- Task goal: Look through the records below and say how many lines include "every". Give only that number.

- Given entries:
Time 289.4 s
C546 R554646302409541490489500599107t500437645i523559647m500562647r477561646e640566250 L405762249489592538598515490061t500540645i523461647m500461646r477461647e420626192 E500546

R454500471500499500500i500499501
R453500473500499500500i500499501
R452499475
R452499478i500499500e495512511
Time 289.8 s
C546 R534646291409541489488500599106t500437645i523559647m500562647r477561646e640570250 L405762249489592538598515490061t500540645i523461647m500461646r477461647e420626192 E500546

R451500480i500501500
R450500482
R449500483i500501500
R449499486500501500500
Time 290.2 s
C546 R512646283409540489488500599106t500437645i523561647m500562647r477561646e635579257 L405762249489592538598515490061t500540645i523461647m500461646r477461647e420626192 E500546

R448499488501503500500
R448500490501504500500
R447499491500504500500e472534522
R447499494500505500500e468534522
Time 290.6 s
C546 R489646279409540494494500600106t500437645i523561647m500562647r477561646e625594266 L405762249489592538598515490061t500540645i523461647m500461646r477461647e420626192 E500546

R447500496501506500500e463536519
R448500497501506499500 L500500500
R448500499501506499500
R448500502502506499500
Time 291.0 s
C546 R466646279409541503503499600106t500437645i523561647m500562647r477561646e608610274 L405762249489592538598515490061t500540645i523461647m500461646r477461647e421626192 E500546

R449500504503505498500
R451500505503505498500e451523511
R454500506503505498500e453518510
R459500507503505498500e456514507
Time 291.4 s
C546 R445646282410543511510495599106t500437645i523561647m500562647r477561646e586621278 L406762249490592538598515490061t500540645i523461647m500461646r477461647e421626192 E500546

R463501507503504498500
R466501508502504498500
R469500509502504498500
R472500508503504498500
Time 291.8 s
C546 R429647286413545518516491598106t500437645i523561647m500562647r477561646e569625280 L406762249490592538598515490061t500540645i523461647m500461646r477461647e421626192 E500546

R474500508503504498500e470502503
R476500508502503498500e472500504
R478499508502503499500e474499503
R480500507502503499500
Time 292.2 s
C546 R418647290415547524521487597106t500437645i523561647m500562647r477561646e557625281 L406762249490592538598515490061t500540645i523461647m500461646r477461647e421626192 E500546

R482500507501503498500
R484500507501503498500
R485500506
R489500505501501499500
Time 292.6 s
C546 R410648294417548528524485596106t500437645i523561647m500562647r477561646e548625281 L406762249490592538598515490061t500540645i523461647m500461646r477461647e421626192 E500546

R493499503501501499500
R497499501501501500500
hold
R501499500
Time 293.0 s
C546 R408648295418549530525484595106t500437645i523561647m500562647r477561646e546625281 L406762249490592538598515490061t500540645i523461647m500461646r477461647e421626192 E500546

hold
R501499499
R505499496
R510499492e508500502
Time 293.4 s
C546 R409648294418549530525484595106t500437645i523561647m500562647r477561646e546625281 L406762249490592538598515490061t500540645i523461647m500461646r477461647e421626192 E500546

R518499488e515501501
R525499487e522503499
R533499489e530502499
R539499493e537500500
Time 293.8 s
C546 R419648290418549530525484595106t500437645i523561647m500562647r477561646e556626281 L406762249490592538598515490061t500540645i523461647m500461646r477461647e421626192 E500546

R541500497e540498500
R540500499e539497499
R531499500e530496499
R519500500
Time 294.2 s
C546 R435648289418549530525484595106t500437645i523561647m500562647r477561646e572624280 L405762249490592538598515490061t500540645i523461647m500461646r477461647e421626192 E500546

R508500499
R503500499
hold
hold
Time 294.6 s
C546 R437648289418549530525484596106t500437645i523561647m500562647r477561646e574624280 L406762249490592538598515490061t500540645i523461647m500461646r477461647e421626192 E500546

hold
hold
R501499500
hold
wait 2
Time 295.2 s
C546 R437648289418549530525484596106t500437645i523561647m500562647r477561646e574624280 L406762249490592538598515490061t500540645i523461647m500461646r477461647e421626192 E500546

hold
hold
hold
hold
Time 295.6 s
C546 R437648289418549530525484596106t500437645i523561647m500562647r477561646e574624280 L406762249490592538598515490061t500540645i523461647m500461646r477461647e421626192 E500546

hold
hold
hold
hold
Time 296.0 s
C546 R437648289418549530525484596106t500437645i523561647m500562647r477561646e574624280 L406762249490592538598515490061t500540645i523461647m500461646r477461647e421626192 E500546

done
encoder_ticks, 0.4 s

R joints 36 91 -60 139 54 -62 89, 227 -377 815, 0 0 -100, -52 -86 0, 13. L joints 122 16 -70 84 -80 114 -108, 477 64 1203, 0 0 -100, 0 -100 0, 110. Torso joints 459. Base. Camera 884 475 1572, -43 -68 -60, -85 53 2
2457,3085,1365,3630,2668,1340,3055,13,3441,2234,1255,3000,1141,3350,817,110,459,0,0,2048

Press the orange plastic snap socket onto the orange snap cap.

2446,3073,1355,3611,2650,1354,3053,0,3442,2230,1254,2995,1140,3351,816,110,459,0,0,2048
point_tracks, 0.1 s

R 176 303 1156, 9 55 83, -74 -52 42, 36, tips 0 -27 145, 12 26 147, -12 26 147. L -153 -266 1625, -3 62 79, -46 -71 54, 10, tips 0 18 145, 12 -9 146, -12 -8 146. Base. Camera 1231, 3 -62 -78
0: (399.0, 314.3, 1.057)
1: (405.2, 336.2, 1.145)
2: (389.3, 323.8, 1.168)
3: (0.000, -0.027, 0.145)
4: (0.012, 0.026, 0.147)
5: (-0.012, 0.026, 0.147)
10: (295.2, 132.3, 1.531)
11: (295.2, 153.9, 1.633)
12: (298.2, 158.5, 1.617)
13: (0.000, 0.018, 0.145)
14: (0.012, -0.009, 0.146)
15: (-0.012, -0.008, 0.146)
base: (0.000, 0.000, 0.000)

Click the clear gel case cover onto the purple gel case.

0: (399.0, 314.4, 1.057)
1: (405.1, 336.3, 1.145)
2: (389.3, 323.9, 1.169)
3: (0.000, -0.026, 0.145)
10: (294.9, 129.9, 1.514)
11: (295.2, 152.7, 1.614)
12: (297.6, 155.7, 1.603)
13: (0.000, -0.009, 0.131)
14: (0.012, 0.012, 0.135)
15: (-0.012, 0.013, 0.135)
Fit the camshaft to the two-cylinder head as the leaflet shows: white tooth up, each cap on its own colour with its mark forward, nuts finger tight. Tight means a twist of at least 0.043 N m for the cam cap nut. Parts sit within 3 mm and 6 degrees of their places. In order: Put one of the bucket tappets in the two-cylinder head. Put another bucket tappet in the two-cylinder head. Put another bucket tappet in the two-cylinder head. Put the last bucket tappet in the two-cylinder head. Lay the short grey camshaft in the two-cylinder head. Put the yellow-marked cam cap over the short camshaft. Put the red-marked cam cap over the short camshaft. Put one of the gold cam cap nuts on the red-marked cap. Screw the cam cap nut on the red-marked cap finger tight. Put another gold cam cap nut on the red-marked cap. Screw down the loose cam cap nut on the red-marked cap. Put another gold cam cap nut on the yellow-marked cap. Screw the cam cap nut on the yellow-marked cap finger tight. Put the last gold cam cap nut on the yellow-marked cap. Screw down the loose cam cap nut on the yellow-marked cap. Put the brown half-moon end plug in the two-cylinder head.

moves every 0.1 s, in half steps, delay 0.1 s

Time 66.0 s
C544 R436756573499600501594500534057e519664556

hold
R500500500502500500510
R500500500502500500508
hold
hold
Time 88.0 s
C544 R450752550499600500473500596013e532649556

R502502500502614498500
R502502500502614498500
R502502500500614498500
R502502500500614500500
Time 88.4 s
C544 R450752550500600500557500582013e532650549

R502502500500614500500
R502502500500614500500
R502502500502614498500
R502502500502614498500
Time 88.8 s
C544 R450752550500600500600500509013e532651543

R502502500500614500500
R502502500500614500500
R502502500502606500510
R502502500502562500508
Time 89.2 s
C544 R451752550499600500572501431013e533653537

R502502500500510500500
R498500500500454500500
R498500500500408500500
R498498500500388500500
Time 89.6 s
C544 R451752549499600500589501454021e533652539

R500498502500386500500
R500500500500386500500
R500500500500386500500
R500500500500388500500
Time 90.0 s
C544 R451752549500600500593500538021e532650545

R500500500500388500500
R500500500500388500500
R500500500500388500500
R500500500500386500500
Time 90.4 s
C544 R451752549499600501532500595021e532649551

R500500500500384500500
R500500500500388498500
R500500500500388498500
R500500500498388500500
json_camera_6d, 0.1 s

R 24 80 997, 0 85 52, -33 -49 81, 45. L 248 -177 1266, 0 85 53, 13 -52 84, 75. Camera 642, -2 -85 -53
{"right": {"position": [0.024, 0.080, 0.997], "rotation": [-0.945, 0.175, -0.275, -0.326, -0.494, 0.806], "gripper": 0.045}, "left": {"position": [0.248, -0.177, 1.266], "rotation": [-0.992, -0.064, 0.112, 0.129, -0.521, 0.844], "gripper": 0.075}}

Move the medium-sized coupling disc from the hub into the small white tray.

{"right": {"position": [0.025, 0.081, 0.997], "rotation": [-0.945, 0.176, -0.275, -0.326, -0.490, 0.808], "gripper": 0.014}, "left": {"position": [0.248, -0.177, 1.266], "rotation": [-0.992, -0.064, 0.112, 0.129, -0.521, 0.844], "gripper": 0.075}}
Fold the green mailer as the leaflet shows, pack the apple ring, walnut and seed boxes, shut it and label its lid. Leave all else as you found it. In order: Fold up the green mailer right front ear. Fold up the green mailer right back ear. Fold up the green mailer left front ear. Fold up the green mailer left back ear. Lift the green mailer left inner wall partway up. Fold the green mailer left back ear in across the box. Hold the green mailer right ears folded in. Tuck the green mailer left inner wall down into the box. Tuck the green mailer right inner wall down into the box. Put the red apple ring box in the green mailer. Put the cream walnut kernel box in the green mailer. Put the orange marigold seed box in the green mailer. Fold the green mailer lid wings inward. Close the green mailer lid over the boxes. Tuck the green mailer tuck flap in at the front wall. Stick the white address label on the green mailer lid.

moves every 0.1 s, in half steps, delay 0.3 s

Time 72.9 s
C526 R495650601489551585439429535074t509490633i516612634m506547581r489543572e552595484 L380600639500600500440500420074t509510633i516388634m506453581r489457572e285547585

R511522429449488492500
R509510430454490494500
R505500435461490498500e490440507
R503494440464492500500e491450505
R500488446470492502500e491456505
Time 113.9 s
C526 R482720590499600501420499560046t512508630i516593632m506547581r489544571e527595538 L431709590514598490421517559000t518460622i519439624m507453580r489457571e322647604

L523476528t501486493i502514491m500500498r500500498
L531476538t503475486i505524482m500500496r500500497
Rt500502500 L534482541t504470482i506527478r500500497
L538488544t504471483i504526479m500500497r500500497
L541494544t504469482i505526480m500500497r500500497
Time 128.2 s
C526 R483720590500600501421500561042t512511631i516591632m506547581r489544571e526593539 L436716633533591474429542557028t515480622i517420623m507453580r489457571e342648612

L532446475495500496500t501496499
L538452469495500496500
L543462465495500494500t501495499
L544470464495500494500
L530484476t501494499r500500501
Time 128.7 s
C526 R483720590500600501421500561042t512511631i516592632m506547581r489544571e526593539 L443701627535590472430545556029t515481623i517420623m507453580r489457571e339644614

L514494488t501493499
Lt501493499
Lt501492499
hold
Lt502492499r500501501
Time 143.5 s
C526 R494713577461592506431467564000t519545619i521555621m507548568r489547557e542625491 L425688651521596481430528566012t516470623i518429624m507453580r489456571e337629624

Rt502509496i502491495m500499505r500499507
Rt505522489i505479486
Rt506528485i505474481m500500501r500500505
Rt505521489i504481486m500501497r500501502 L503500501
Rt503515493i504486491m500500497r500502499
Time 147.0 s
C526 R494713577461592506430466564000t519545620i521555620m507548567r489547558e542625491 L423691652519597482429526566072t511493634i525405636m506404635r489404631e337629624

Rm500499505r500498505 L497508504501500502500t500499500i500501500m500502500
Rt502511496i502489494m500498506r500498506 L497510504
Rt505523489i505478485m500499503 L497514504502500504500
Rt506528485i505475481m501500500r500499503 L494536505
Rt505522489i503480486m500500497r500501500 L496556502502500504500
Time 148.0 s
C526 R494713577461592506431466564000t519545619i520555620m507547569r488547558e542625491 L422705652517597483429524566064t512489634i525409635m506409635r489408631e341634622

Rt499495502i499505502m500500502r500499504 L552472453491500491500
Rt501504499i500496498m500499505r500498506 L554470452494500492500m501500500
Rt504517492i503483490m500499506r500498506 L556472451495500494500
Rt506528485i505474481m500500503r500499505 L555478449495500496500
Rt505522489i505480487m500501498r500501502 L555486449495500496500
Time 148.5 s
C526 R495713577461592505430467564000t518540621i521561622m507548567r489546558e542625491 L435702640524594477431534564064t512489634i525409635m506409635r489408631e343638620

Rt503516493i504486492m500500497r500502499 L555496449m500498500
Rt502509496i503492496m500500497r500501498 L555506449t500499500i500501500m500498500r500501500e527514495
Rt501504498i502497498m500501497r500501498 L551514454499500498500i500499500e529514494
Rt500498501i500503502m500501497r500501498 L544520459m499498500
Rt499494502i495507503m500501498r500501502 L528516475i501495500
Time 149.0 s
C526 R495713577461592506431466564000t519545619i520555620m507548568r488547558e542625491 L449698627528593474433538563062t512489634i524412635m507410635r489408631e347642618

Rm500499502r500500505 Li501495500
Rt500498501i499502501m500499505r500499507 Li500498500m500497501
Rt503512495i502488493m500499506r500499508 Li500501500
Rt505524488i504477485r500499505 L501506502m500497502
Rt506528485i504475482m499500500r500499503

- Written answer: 2